Interactive selection of image regions
It’s often useful to be able to select image regions for further processing. You can now do so interactively and easily using grabRect:
r = grabRect(boats)
Here “r” will contain the coordinates of the rectangle you selected. If you want the contents of the rectangle itself, run:
im = grabRect(boats,coord=FALSE)
Experimental support for CImg’s DSL
CImg includes a byte-compiled mini-language that’s well-suited for simple non-linear filters and image generators. It’s documented here.
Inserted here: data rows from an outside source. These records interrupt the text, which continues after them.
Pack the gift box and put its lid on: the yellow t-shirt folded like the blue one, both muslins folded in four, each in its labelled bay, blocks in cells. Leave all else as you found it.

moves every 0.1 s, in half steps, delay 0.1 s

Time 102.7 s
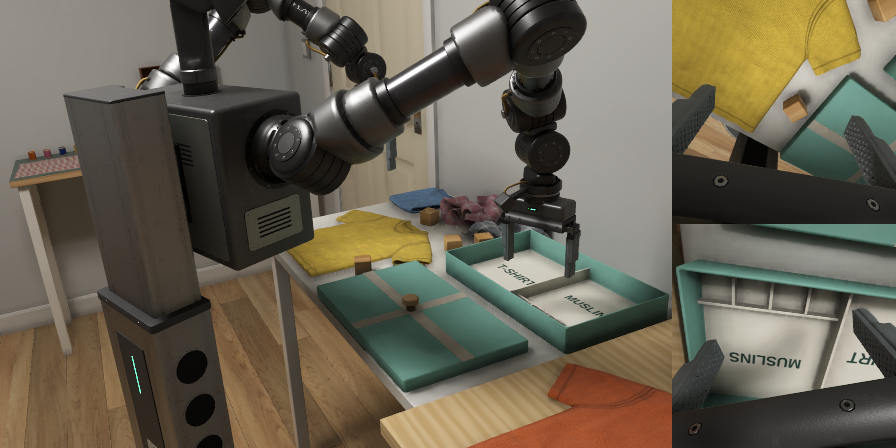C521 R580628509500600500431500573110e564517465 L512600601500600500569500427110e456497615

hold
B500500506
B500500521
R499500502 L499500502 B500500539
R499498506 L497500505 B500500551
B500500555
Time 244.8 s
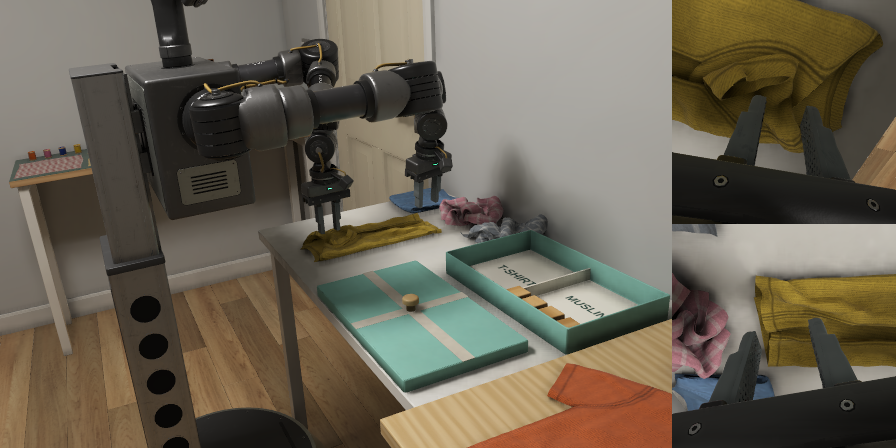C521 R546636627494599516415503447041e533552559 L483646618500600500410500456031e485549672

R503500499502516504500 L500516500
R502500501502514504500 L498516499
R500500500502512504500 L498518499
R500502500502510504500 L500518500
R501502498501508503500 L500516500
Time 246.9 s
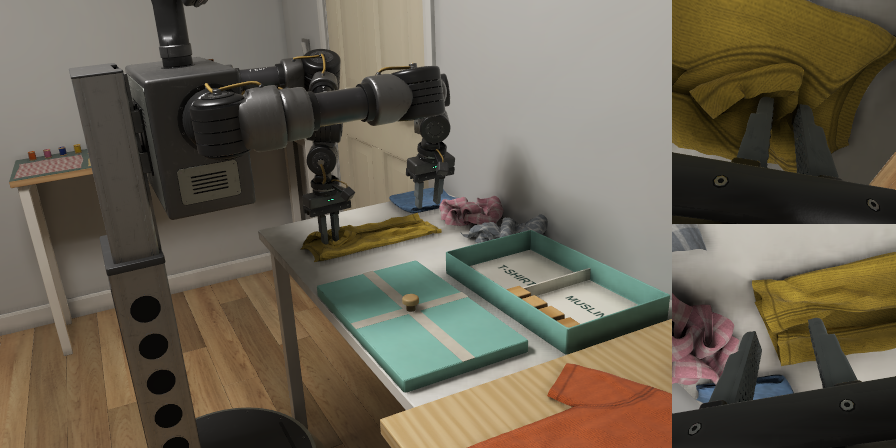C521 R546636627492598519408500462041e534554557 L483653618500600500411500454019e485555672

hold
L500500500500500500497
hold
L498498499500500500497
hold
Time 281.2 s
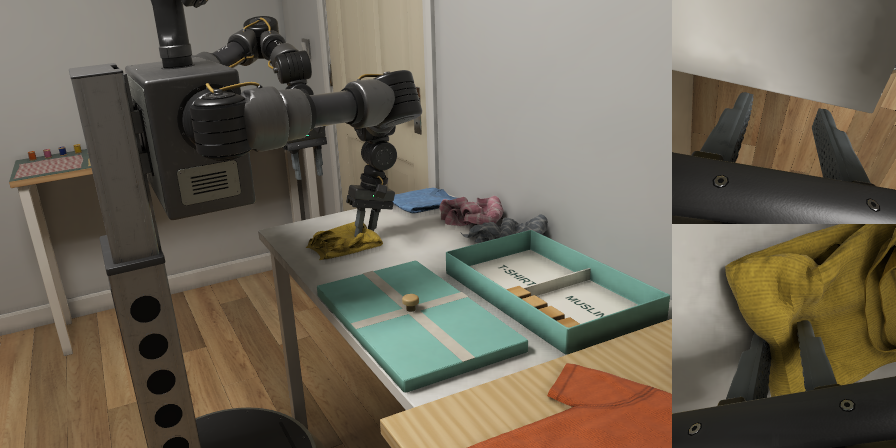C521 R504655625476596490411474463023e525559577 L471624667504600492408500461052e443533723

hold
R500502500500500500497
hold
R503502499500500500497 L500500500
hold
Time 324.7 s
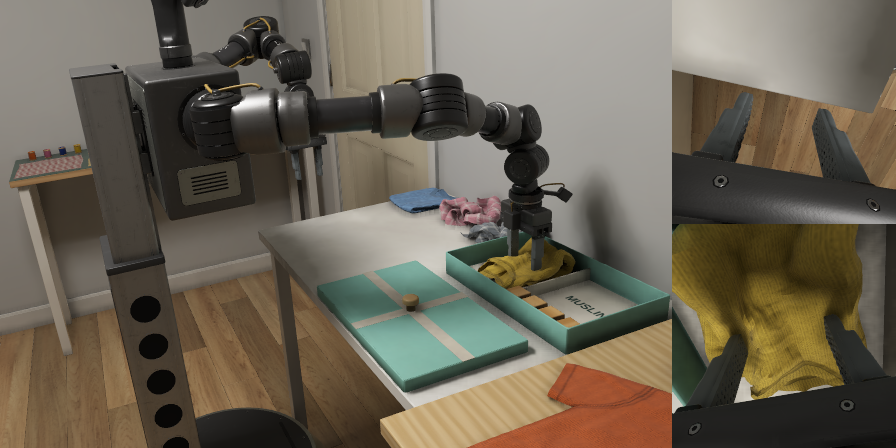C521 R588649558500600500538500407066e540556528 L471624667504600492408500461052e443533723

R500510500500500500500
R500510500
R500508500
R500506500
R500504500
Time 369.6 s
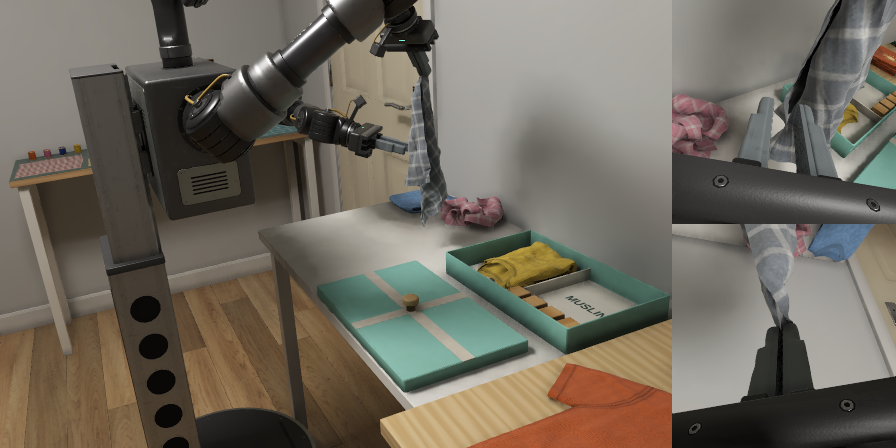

Here’s a simple box filter you can try:
boxf <- "v=0;for(iy=y-3,iy<y+3,iy++,for(ix=x-3,ix< x+3,ix++,v+=i(ix,iy)));v" imeval(boats,boxf) %>% plot
A more impressive example is due to David Tschumperlé (the creator of CImg): the Julia set
julia <- " zr = -1.2 + 2.4*x/w; zi = -1.2 + 2.4*y/h; for (iter = 0, zr^2+zi^2<=4 && iter<256, iter++, t = zr^2 - zi^2 + 0.5; (zi *= 2*zr) += 0.2; zr = t ); iter" imfill(500,500) %>% imeval(julia) %>% plot
I’m still not completely sure how useful this is. On the one hand, R is pretty poor at computations that involve looping over every pixel, and CImg’s DSL is much better. On the other, there’s a lot of ways of getting around having to write pixel loops, and I explore some of them here. Feedback appreciated.